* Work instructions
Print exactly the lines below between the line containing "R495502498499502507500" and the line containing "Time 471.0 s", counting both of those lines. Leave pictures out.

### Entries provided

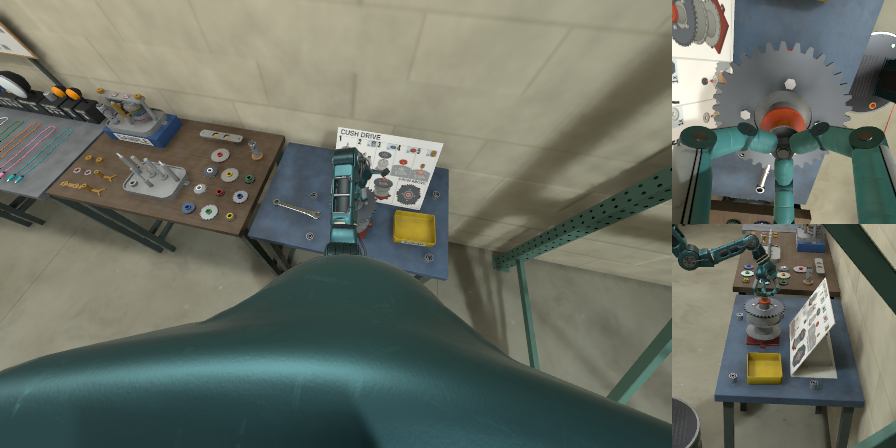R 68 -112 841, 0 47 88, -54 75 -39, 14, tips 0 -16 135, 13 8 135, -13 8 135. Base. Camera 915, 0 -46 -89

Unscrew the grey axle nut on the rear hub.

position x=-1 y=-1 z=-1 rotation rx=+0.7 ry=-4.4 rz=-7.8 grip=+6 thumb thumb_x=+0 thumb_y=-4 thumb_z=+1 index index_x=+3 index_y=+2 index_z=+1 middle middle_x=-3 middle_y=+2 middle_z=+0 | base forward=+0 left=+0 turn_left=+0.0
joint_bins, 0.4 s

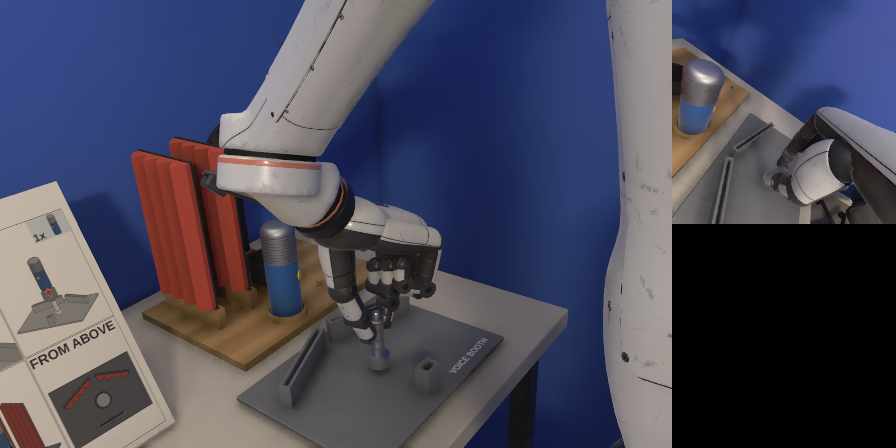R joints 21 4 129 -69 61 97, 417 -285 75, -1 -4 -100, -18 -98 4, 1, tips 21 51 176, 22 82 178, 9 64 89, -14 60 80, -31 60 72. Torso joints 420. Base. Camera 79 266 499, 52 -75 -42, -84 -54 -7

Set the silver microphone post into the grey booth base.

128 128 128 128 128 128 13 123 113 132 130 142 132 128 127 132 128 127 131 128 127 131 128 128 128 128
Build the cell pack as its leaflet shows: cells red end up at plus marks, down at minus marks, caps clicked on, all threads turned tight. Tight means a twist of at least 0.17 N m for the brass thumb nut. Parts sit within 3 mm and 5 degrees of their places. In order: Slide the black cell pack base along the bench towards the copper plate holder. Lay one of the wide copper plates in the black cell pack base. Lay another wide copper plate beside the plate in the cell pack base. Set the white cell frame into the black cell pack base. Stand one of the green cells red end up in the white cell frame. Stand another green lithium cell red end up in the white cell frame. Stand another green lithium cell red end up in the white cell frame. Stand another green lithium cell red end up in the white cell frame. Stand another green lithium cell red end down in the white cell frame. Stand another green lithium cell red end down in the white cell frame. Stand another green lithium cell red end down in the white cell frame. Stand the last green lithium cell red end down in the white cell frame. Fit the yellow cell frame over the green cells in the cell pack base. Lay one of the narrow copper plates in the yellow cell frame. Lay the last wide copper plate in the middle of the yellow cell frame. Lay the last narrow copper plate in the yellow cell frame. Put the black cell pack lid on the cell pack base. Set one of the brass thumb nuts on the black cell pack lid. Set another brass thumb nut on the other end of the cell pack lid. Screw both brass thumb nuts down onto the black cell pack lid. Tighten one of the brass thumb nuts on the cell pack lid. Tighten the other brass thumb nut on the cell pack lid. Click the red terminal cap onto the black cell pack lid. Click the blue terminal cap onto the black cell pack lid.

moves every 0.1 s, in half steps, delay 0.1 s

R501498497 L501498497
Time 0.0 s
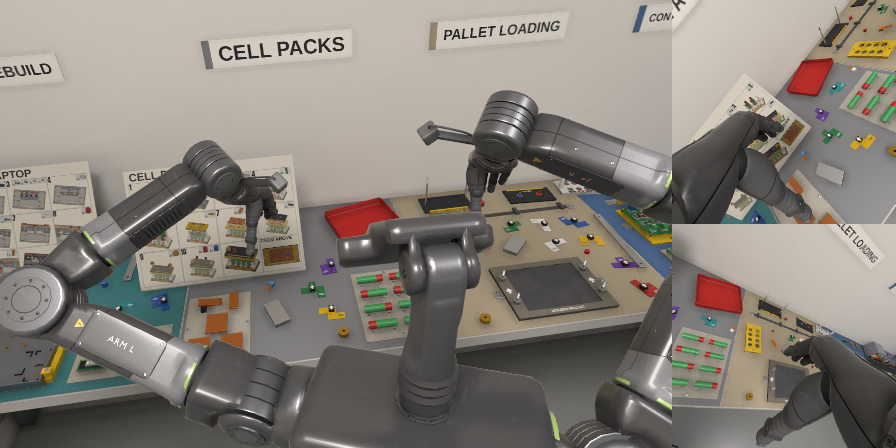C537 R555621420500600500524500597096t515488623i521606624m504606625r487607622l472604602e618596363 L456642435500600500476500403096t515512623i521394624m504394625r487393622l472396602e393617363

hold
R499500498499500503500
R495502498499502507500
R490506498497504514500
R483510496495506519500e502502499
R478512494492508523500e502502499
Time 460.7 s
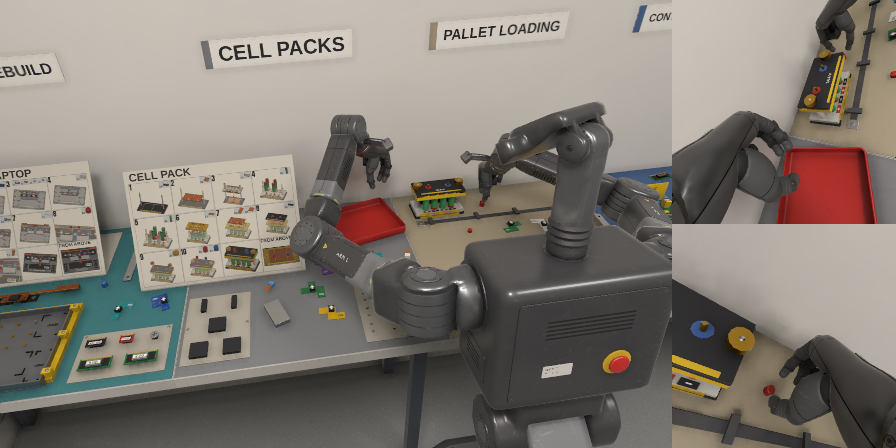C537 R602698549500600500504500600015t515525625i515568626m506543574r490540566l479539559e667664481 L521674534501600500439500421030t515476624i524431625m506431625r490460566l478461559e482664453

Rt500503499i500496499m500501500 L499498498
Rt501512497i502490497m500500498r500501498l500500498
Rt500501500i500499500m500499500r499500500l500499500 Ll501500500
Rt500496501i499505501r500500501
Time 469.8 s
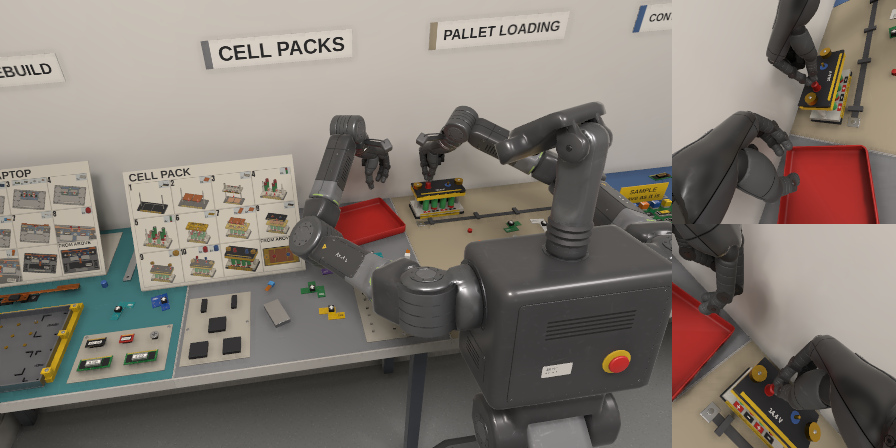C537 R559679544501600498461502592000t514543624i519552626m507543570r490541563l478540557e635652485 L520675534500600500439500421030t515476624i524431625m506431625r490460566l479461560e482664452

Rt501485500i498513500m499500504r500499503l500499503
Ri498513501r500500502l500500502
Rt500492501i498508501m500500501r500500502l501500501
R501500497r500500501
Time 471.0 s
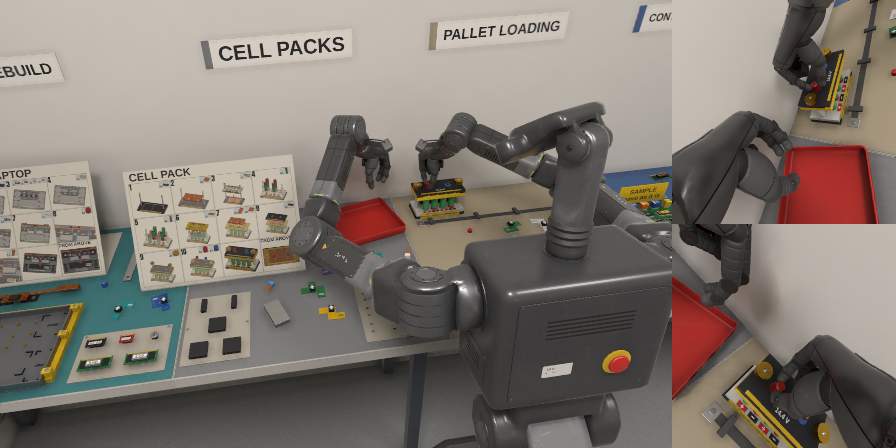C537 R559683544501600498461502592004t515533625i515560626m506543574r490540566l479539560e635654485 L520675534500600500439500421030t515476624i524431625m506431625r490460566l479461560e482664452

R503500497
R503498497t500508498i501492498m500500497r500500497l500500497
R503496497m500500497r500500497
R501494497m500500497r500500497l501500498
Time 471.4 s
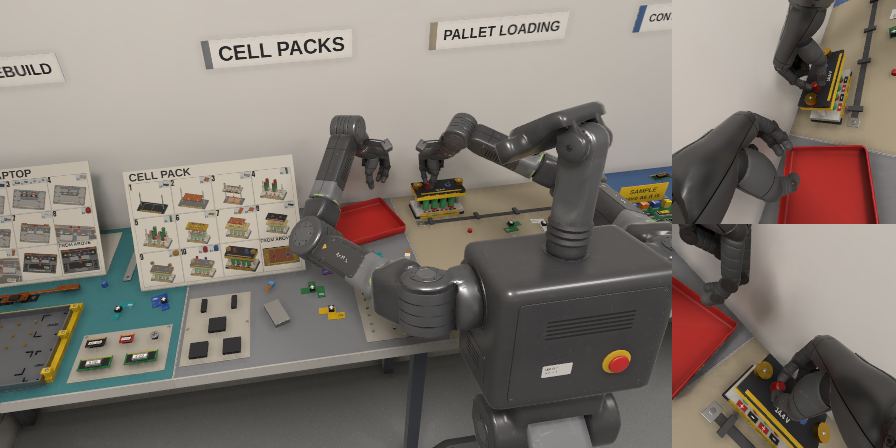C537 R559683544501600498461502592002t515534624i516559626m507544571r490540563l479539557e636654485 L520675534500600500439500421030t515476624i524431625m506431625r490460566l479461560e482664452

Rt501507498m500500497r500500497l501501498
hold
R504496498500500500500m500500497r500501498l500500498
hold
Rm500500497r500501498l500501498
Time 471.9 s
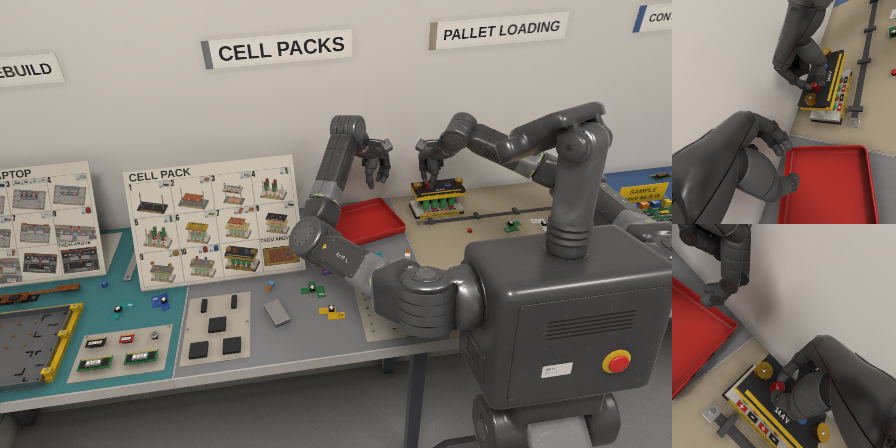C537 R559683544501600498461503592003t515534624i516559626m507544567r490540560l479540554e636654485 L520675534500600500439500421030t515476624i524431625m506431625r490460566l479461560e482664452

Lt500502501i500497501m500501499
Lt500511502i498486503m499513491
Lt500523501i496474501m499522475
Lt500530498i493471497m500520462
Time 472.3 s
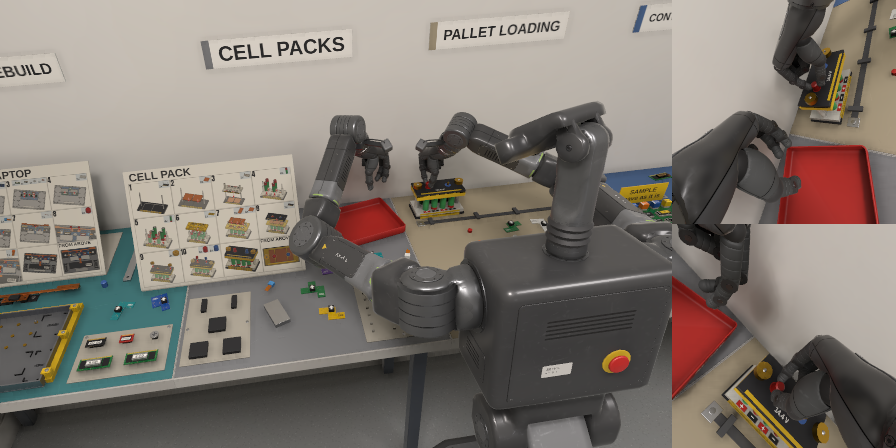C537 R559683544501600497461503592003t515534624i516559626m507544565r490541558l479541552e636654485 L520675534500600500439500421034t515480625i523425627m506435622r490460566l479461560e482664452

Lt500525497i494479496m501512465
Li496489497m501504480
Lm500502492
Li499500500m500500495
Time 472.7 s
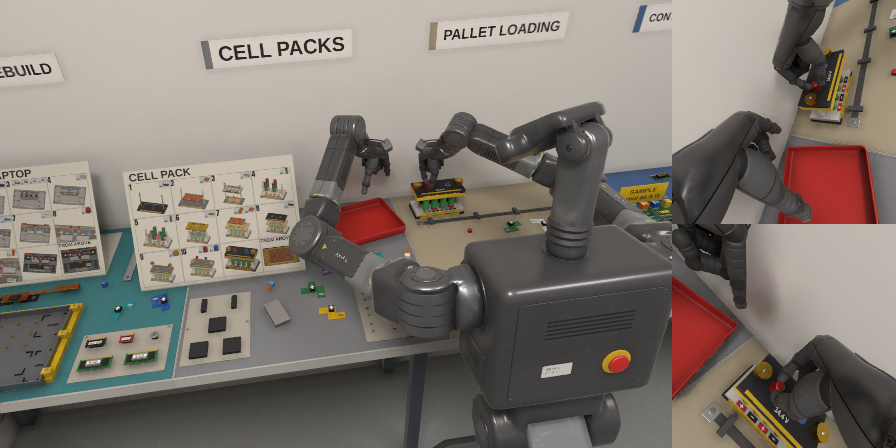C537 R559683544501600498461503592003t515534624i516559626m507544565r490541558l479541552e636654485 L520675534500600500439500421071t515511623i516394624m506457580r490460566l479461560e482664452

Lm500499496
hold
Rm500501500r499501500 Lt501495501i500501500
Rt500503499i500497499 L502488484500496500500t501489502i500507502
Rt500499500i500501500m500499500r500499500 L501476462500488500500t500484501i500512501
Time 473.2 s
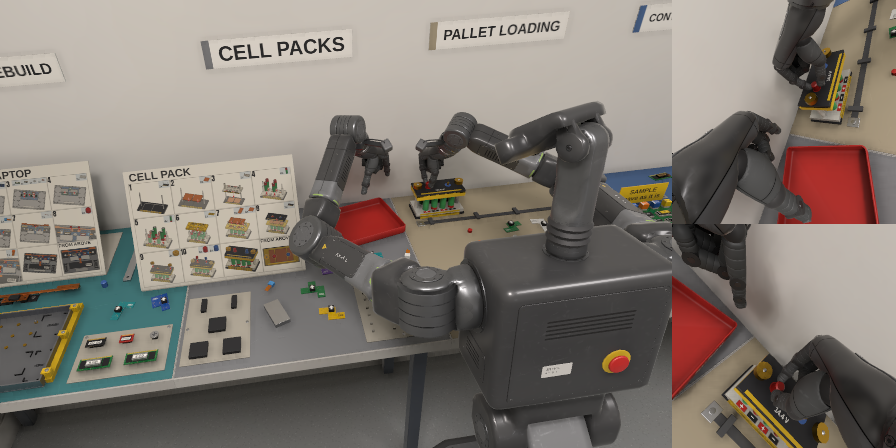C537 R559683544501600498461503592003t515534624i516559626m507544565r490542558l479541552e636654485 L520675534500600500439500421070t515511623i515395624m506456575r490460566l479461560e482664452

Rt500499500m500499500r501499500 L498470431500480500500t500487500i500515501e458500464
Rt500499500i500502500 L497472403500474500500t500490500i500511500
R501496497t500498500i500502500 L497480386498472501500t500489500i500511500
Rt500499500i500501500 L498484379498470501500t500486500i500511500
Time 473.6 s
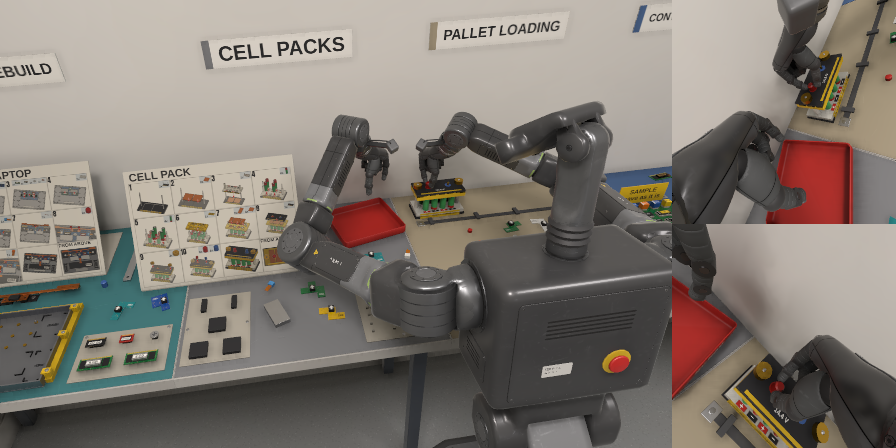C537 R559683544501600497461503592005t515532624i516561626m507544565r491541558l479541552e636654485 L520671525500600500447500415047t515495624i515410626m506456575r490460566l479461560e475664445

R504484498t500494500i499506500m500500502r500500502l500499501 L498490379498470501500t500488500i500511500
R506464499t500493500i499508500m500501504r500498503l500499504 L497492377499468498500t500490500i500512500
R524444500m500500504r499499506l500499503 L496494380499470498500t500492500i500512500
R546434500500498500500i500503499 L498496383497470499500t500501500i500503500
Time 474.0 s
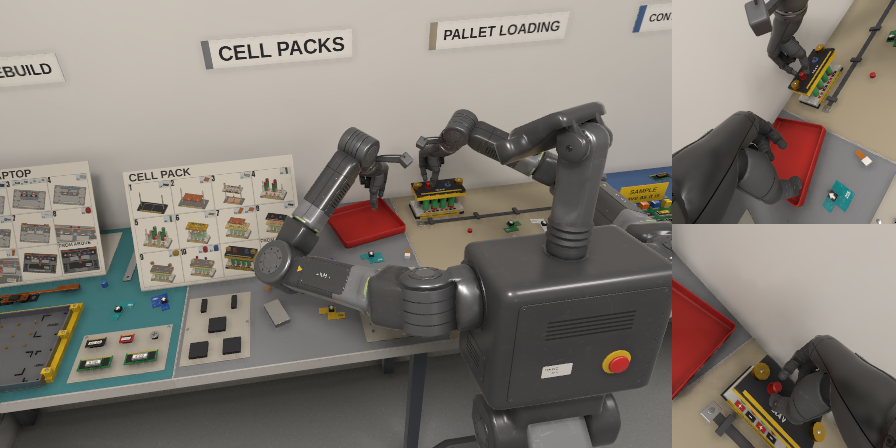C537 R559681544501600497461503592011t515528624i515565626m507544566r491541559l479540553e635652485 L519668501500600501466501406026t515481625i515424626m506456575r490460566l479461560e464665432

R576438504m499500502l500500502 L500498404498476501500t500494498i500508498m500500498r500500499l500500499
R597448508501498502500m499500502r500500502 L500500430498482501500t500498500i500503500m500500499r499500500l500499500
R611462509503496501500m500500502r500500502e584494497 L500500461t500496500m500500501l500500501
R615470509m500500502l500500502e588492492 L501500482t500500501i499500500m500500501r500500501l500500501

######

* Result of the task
R495502498499502507500
R490506498497504514500
R483510496495506519500e502502499
R478512494492508523500e502502499
Time 460.7 s
C537 R602698549500600500504500600015t515525625i515568626m506543574r490540566l479539559e667664481 L521674534501600500439500421030t515476624i524431625m506431625r490460566l478461559e482664453

Rt500503499i500496499m500501500 L499498498
Rt501512497i502490497m500500498r500501498l500500498
Rt500501500i500499500m500499500r499500500l500499500 Ll501500500
Rt500496501i499505501r500500501
Time 469.8 s
C537 R559679544501600498461502592000t514543624i519552626m507543570r490541563l478540557e635652485 L520675534500600500439500421030t515476624i524431625m506431625r490460566l479461560e482664452

Rt501485500i498513500m499500504r500499503l500499503
Ri498513501r500500502l500500502
Rt500492501i498508501m500500501r500500502l501500501
R501500497r500500501
Time 471.0 s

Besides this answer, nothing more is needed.